Transavia-airplane-Middle-East
La guerre au Moyen-Orient et la flambée des prix du pétrole impactent lourdement Transavia. Le PDG Olivier Mazzucchelli exprime ses craintes face à la baisse des réservations et aux coûts.

La compagnie aérienne low cost Transavia, filiale du groupe Air France-KLM, est fortement impactée par la guerre au Moyen-Orient. Olivier Mazzucchelli, PDG de Transavia France, a souligné les conséquences négatives sur la volonté des passagers à voyager, aggravées par la récente flambée des prix du pétrole. La compagnie dessert quatre destinations directement concernées par le conflit : Israël, le Liban, Djeddah et Médine en Arabie saoudite.

Cependant, l’impact ne se limite pas à ces zones. Des pays voisins comme l’Égypte, Chypre et la Turquie voient également leurs réservations chuter drastiquement. Selon le PDG, « C’est le risque à chaque fois qu’il y a un conflit », les destinations de loisirs perdant leur attrait aux yeux des voyageurs, ce qui pèse lourdement sur les activités et les finances de la compagnie.

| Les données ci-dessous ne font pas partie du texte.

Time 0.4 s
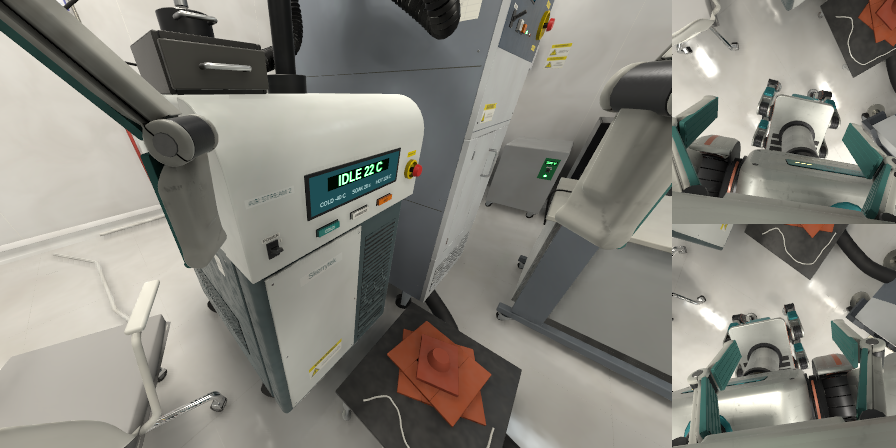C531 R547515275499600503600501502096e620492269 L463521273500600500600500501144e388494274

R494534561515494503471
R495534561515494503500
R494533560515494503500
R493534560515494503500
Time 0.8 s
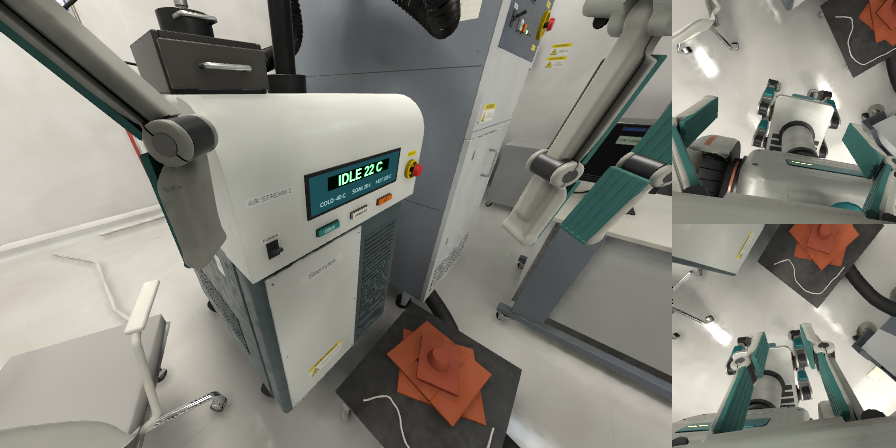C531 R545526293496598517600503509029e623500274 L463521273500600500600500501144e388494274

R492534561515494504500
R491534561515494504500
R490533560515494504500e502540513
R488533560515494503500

L’envolée des prix du pétrole représente une menace supplémentaire pour Transavia. Les cours du Brent ont atteint des sommets inédits depuis 2022, frôlant les 119,50 dollars le baril. Bien que les prix soient redescendus, ils restent bien au-delà des prévisions budgétaires de la compagnie. Le carburant constitue environ 25% des coûts d’une compagnie aérienne, rendant Transavia particulièrement vulnérable aux fluctuations du marché pétrolier.

Face à cette situation, l’éventualité d’une surcharge sur les billets d’avion est à l’étude. Toutefois, cette décision est complexe. Olivier Mazzucchelli craint qu’une augmentation des prix n’ajoute un effet négatif à un contexte déjà difficile, où la volonté de voyager est déjà affaiblie par le conflit. La compagnie n’a pas encore déterminé de date pour prendre une décision finale, naviguant entre la nécessité de compenser la hausse des coûts et le maintien de l’attractivité de ses tarifs.